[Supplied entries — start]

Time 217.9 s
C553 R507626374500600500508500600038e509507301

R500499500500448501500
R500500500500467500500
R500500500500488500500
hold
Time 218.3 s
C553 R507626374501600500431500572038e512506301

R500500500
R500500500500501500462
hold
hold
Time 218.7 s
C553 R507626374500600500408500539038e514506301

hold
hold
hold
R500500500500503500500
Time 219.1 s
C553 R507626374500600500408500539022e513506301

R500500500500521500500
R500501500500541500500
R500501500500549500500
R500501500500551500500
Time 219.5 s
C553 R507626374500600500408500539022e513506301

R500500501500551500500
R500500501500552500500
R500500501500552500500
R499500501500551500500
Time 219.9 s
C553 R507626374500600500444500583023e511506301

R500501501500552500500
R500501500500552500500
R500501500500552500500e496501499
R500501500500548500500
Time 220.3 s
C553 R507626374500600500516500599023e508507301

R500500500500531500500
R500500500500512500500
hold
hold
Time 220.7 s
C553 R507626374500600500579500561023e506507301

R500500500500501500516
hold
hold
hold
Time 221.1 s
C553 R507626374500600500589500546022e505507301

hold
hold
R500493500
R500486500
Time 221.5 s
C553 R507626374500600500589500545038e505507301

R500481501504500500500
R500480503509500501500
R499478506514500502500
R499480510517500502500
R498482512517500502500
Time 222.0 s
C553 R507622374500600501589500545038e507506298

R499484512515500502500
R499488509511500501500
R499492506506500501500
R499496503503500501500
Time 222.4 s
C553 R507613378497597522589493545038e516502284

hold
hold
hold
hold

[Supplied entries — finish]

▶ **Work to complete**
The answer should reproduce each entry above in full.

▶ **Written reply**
Time 217.9 s
C553 R507626374500600500508500600038e509507301

R500499500500448501500
R500500500500467500500
R500500500500488500500
hold
Time 218.3 s
C553 R507626374501600500431500572038e512506301

R500500500
R500500500500501500462
hold
hold
Time 218.7 s
C553 R507626374500600500408500539038e514506301

hold
hold
hold
R500500500500503500500
Time 219.1 s
C553 R507626374500600500408500539022e513506301

R500500500500521500500
R500501500500541500500
R500501500500549500500
R500501500500551500500
Time 219.5 s
C553 R507626374500600500408500539022e513506301

R500500501500551500500
R500500501500552500500
R500500501500552500500
R499500501500551500500
Time 219.9 s
C553 R507626374500600500444500583023e511506301

R500501501500552500500
R500501500500552500500
R500501500500552500500e496501499
R500501500500548500500
Time 220.3 s
C553 R507626374500600500516500599023e508507301

R500500500500531500500
R500500500500512500500
hold
hold
Time 220.7 s
C553 R507626374500600500579500561023e506507301

R500500500500501500516
hold
hold
hold
Time 221.1 s
C553 R507626374500600500589500546022e505507301

hold
hold
R500493500
R500486500
Time 221.5 s
C553 R507626374500600500589500545038e505507301

R500481501504500500500
R500480503509500501500
R499478506514500502500
R499480510517500502500
R498482512517500502500
Time 222.0 s
C553 R507622374500600501589500545038e507506298

R499484512515500502500
R499488509511500501500
R499492506506500501500
R499496503503500501500
Time 222.4 s
C553 R507613378497597522589493545038e516502284

hold
hold
hold
hold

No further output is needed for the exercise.